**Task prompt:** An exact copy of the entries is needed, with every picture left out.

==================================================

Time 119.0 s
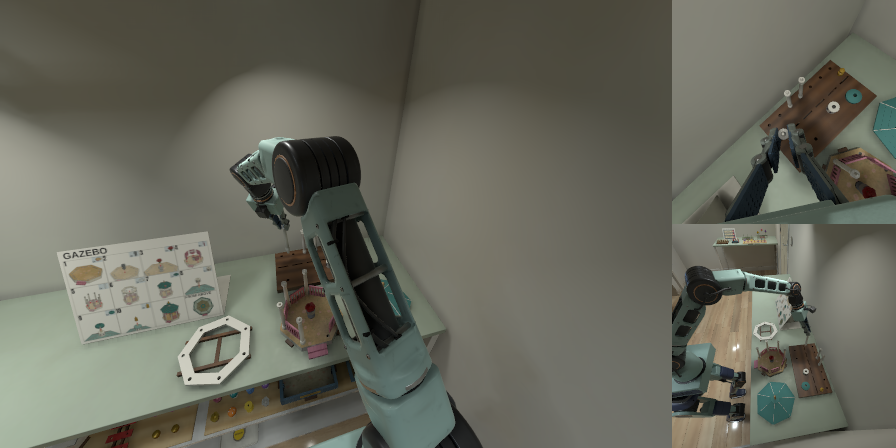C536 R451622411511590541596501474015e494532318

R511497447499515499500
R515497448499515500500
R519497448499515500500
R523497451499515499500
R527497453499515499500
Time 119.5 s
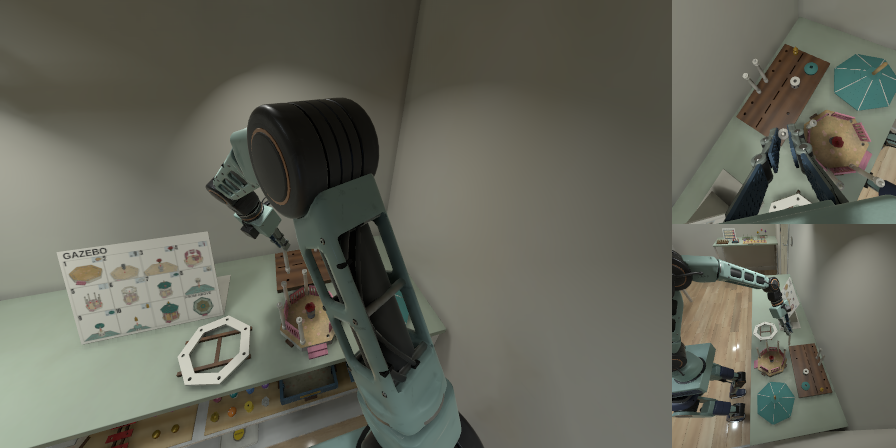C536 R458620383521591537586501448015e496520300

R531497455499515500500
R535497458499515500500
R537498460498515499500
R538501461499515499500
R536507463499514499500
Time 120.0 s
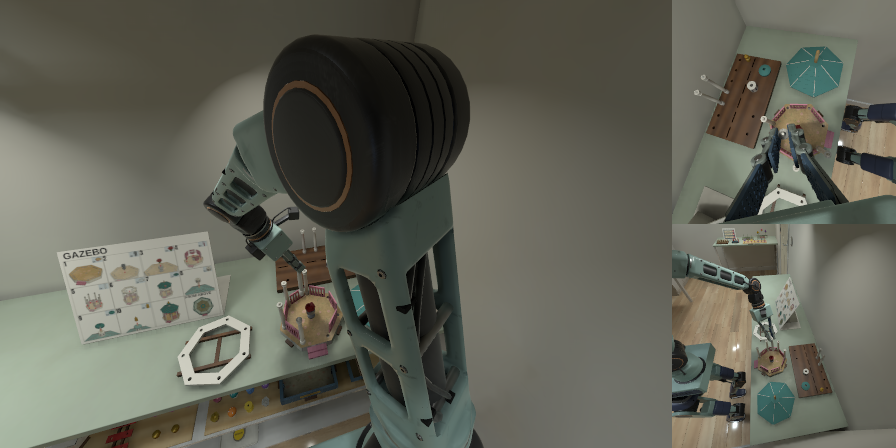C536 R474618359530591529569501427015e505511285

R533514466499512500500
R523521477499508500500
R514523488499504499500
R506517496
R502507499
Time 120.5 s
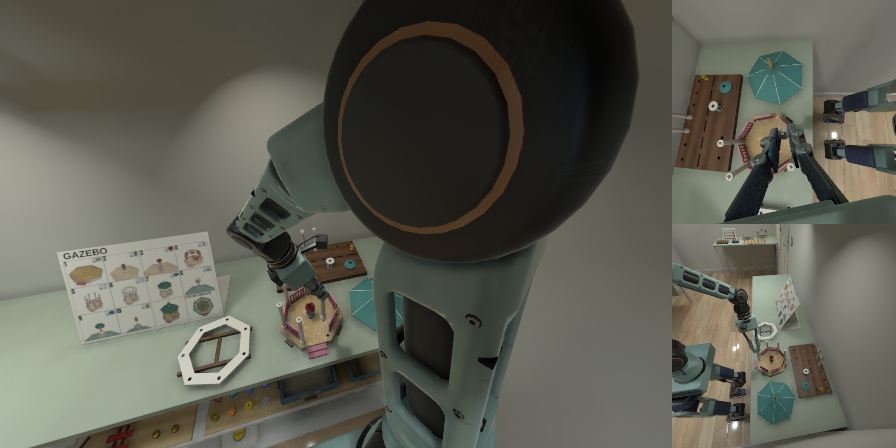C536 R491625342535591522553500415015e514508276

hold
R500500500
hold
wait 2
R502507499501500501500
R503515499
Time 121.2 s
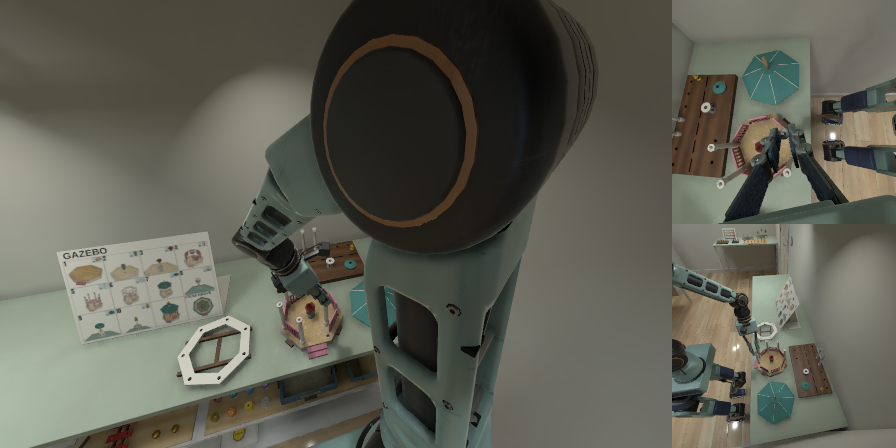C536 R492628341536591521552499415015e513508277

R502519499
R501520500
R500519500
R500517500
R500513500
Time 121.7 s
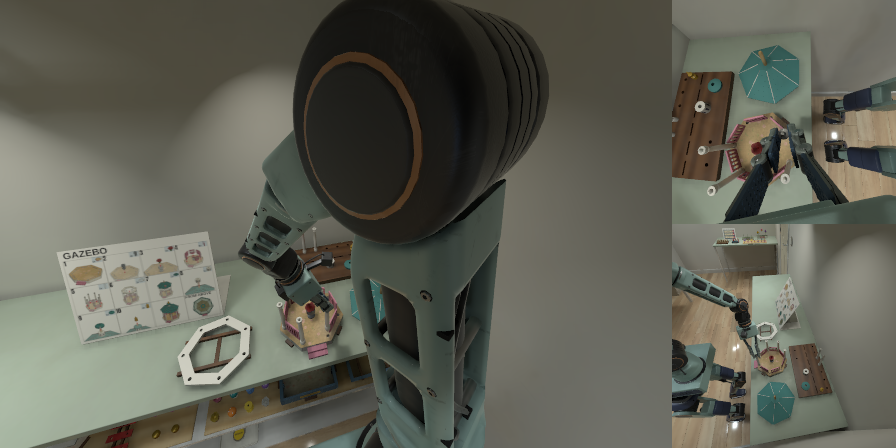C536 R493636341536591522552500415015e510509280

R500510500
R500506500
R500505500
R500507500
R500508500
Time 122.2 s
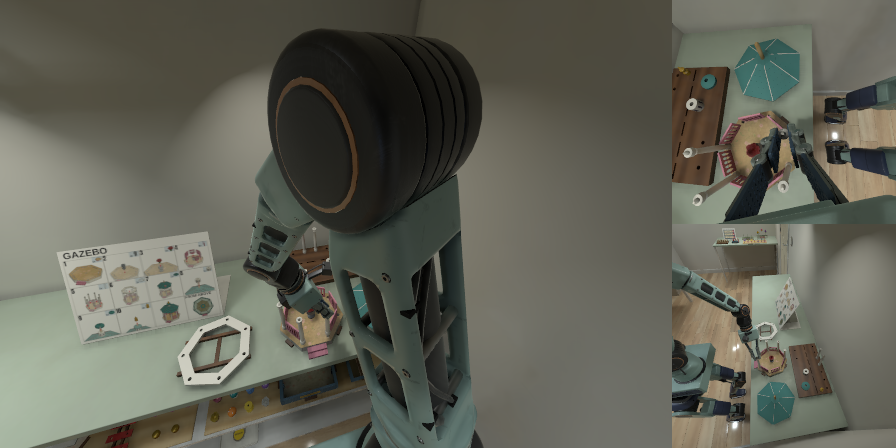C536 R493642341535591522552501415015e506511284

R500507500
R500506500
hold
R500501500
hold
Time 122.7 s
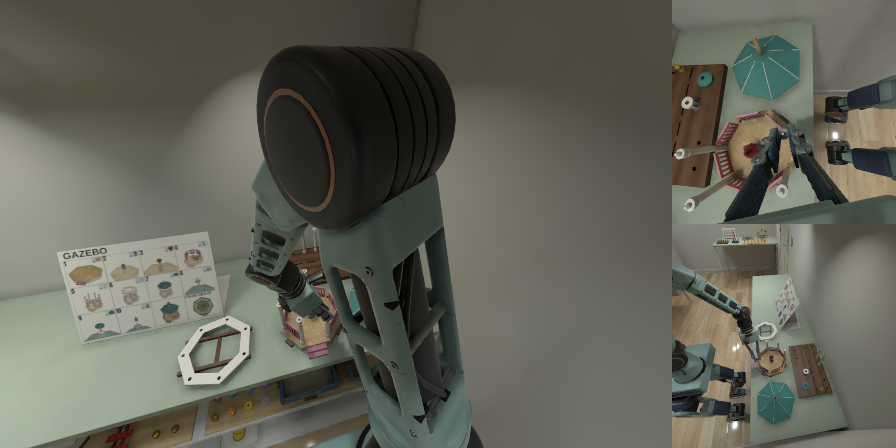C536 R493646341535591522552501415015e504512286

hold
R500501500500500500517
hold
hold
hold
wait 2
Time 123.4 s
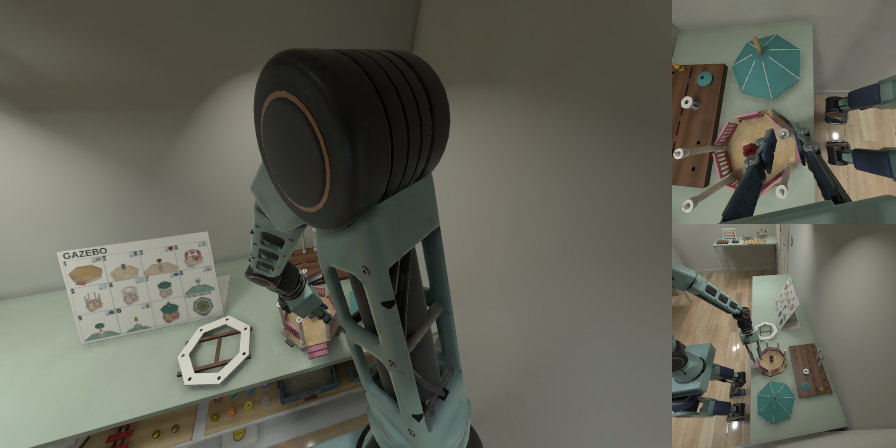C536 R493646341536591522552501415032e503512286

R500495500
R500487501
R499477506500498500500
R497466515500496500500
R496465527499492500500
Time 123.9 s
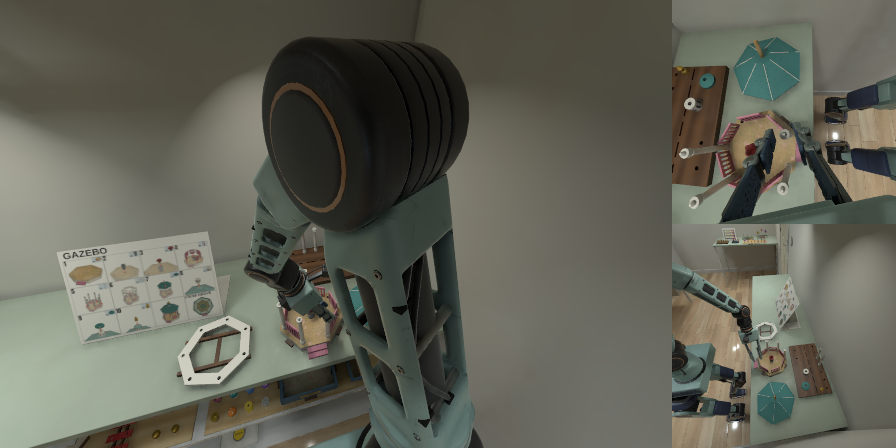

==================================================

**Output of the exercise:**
Time 119.0 s
C536 R451622411511590541596501474015e494532318

R511497447499515499500
R515497448499515500500
R519497448499515500500
R523497451499515499500
R527497453499515499500
Time 119.5 s
C536 R458620383521591537586501448015e496520300

R531497455499515500500
R535497458499515500500
R537498460498515499500
R538501461499515499500
R536507463499514499500
Time 120.0 s
C536 R474618359530591529569501427015e505511285

R533514466499512500500
R523521477499508500500
R514523488499504499500
R506517496
R502507499
Time 120.5 s
C536 R491625342535591522553500415015e514508276

hold
R500500500
hold
wait 2
R502507499501500501500
R503515499
Time 121.2 s
C536 R492628341536591521552499415015e513508277

R502519499
R501520500
R500519500
R500517500
R500513500
Time 121.7 s
C536 R493636341536591522552500415015e510509280

R500510500
R500506500
R500505500
R500507500
R500508500
Time 122.2 s
C536 R493642341535591522552501415015e506511284

R500507500
R500506500
hold
R500501500
hold
Time 122.7 s
C536 R493646341535591522552501415015e504512286

hold
R500501500500500500517
hold
hold
hold
wait 2
Time 123.4 s
C536 R493646341536591522552501415032e503512286

R500495500
R500487501
R499477506500498500500
R497466515500496500500
R496465527499492500500
Time 123.9 s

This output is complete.